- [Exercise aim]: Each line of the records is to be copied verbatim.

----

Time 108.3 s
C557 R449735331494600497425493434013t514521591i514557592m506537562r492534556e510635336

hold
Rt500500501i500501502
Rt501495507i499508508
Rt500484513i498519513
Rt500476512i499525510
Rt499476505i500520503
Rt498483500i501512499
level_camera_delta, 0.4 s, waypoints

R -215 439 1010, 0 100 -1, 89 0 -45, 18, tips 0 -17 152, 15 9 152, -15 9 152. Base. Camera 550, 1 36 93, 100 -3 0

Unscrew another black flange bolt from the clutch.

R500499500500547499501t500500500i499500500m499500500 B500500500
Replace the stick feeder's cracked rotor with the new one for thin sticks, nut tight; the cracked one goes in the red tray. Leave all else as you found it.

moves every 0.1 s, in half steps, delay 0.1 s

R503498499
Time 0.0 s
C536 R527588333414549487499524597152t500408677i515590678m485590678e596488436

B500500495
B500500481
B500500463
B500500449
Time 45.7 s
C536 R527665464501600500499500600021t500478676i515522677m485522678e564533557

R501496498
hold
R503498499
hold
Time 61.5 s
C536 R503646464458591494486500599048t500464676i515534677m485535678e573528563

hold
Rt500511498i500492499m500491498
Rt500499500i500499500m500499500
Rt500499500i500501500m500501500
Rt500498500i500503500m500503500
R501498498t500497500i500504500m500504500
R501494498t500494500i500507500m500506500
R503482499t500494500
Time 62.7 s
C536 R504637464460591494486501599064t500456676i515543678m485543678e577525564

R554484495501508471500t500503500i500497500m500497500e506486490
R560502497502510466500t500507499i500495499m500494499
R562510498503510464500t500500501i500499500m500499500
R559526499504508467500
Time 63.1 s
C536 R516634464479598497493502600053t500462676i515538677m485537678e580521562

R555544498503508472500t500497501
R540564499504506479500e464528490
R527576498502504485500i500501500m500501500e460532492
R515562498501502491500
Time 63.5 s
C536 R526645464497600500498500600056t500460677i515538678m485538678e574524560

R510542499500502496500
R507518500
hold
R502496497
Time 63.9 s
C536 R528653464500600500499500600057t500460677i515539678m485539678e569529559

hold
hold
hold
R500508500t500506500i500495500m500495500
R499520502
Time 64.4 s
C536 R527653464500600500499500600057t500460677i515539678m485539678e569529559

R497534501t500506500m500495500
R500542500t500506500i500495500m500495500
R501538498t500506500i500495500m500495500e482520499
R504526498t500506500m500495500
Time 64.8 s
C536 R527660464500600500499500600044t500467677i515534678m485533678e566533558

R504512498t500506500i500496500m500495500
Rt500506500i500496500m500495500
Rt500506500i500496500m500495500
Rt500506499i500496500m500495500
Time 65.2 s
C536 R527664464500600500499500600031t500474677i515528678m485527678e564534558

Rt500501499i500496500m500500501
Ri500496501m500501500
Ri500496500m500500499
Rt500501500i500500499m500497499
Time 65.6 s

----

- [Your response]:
Time 108.3 s
C557 R449735331494600497425493434013t514521591i514557592m506537562r492534556e510635336

hold
Rt500500501i500501502
Rt501495507i499508508
Rt500484513i498519513
Rt500476512i499525510
Rt499476505i500520503
Rt498483500i501512499
level_camera_delta, 0.4 s, waypoints

R -215 439 1010, 0 100 -1, 89 0 -45, 18, tips 0 -17 152, 15 9 152, -15 9 152. Base. Camera 550, 1 36 93, 100 -3 0

Unscrew another black flange bolt from the clutch.

R500499500500547499501t500500500i499500500m499500500 B500500500
Replace the stick feeder's cracked rotor with the new one for thin sticks, nut tight; the cracked one goes in the red tray. Leave all else as you found it.

moves every 0.1 s, in half steps, delay 0.1 s

R503498499
Time 0.0 s
C536 R527588333414549487499524597152t500408677i515590678m485590678e596488436

B500500495
B500500481
B500500463
B500500449
Time 45.7 s
C536 R527665464501600500499500600021t500478676i515522677m485522678e564533557

R501496498
hold
R503498499
hold
Time 61.5 s
C536 R503646464458591494486500599048t500464676i515534677m485535678e573528563

hold
Rt500511498i500492499m500491498
Rt500499500i500499500m500499500
Rt500499500i500501500m500501500
Rt500498500i500503500m500503500
R501498498t500497500i500504500m500504500
R501494498t500494500i500507500m500506500
R503482499t500494500
Time 62.7 s
C536 R504637464460591494486501599064t500456676i515543678m485543678e577525564

R554484495501508471500t500503500i500497500m500497500e506486490
R560502497502510466500t500507499i500495499m500494499
R562510498503510464500t500500501i500499500m500499500
R559526499504508467500
Time 63.1 s
C536 R516634464479598497493502600053t500462676i515538677m485537678e580521562

R555544498503508472500t500497501
R540564499504506479500e464528490
R527576498502504485500i500501500m500501500e460532492
R515562498501502491500
Time 63.5 s
C536 R526645464497600500498500600056t500460677i515538678m485538678e574524560

R510542499500502496500
R507518500
hold
R502496497
Time 63.9 s
C536 R528653464500600500499500600057t500460677i515539678m485539678e569529559

hold
hold
hold
R500508500t500506500i500495500m500495500
R499520502
Time 64.4 s
C536 R527653464500600500499500600057t500460677i515539678m485539678e569529559

R497534501t500506500m500495500
R500542500t500506500i500495500m500495500
R501538498t500506500i500495500m500495500e482520499
R504526498t500506500m500495500
Time 64.8 s
C536 R527660464500600500499500600044t500467677i515534678m485533678e566533558

R504512498t500506500i500496500m500495500
Rt500506500i500496500m500495500
Rt500506500i500496500m500495500
Rt500506499i500496500m500495500
Time 65.2 s
C536 R527664464500600500499500600031t500474677i515528678m485527678e564534558

Rt500501499i500496500m500500501
Ri500496501m500501500
Ri500496500m500500499
Rt500501500i500500499m500497499
Time 65.6 s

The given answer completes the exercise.